The Hebrew liturgical result is the one I find most interesting. Psalm 136 repeats the same phrase 26 times. Psalm 113 opens "הללו יה הללו". And yet the doubling rate is significantly BELOW chance — because real liturgical repetition always inserts at least one different word between repetitions of
the same phrase. "הללו יה הללו" is not "הללו הללו." That's also exactly what Carmina Burana does: "bibit hera, bibit herus-" same verb, different subject every time. Real repetition, whether poetic or liturgical, doesn't produce literal self-adjacency. Voynichese does, at ~2x chance, stationarily across the full manuscript.
The effect also survived a cross-section permutation test (p = 0.144 for the section gap — consistent with a single stationary process throughout), and a
local scramble test showing it depends on line co-membership rather than exact write-order.
2. Word-class ordering asymmetry — new to our analysis. Classifying words by their 2-character suffix (following Stolfi's grammar framework) and measuring directional ordering preferences between classes, both Currier languages show significantly asymmetric ordering: z = 4.72 for Language A, z = 4.77 for Language B, both p < 0.0001, robust to a frequency-matching control. Every other structural test returned null — this is the first positive,
grammar-suggestive result. I want to be careful: positional structure doesn't prove meaningful language. But it is something simple stateless generators don't produce by default, and the effect is equally strong in both Currier languages on the full validated corpus.

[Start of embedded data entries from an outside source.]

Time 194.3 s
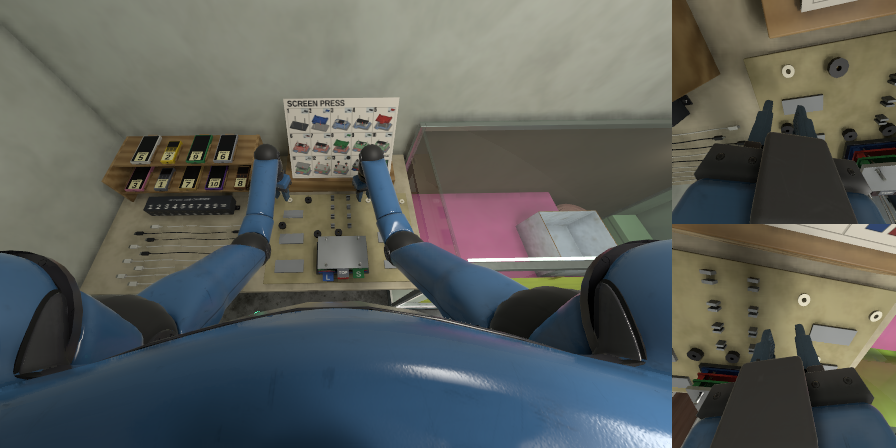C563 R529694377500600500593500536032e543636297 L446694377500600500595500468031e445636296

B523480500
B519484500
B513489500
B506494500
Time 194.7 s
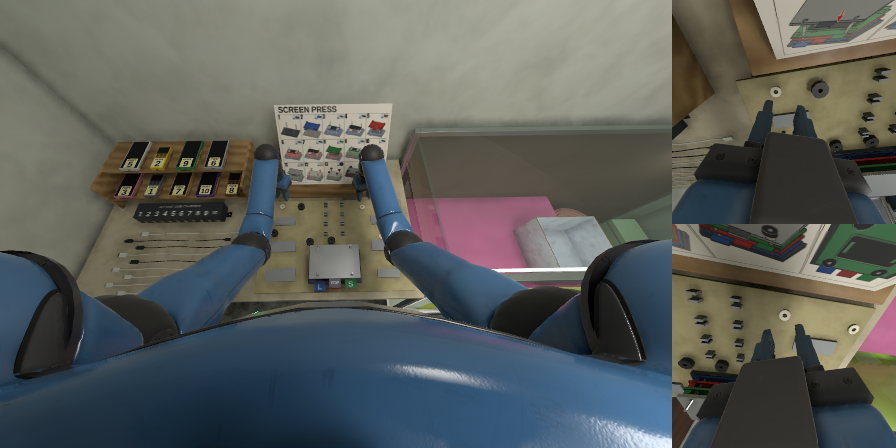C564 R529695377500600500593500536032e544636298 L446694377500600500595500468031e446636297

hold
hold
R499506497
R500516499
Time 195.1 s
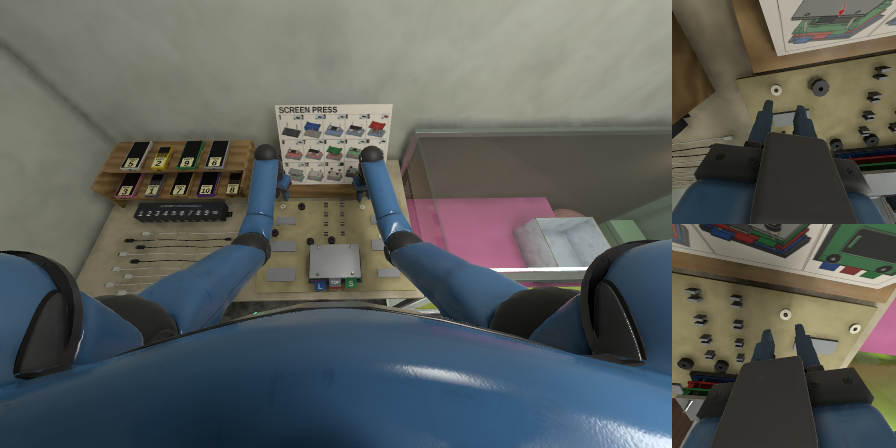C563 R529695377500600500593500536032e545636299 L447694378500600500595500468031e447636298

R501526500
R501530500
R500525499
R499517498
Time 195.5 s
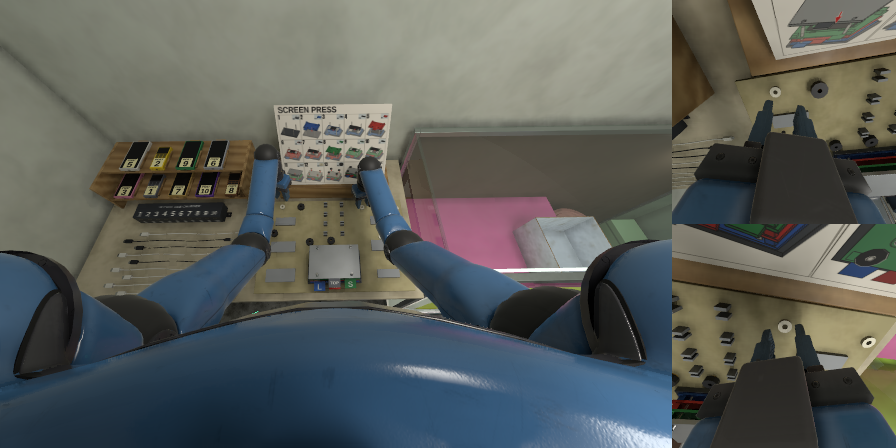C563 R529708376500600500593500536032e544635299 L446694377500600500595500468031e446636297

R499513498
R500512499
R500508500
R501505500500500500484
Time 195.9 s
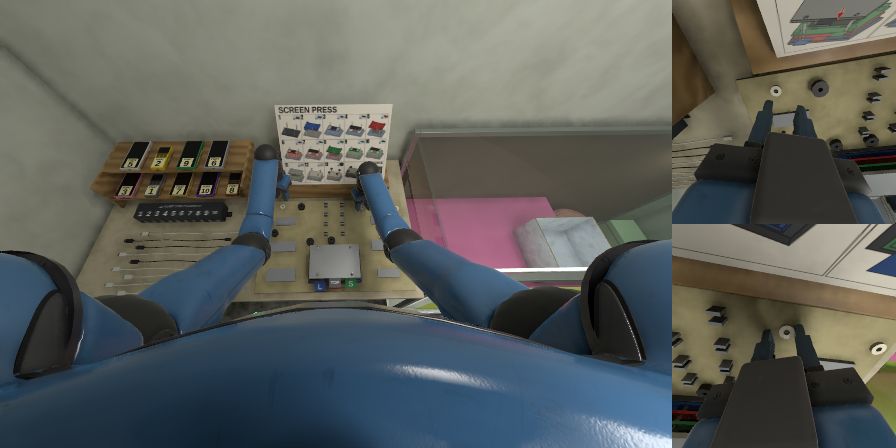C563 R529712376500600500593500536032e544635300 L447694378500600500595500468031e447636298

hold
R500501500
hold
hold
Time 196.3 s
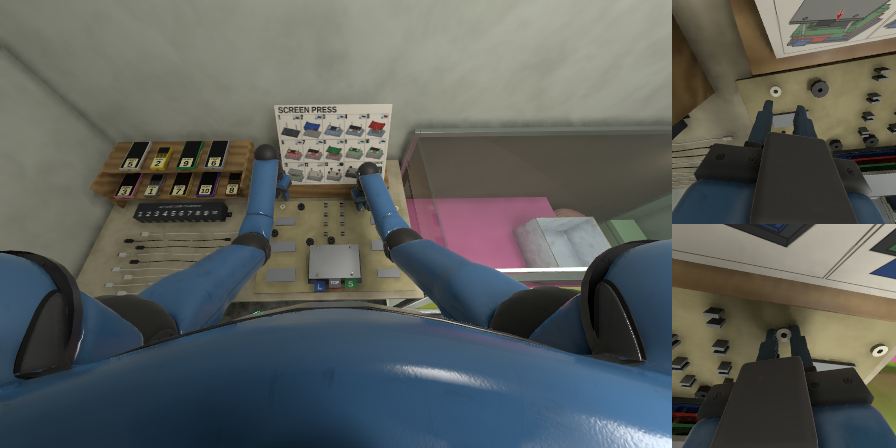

On the corpus: I used the complete FSG transliteration (Reeds 1994, from voynich.nu), validated word-for-word against the source file. In the process
we found that several Stars-section folios in our working corpus had been severely truncated (some folios had only 20-25% of their true content).
After rebuilding from the full authoritative file the corpus grew from ~14,000 to ~33,600 words (~88% of the manuscript). All findings were re-validated on the full corpus; the word-class asymmetry finding in particular changed meaningfully — what had looked like a gap between Language A and Language B disappeared entirely, with both now showing indistinguishable z-scores.
Happy to discuss methodology, findings, or criticisms. Hopefully it's clear what does and doesn't hold up (the Sanskrit result needs verification; an
earlier attempt to add corpus data produced fabricated text that was caught and removed before any analysis used it, and is documented in the repo). The GitHub repo has full documentation of every finding including the ones that failed or changed.
Thanks everyone, and looking forward to discussing.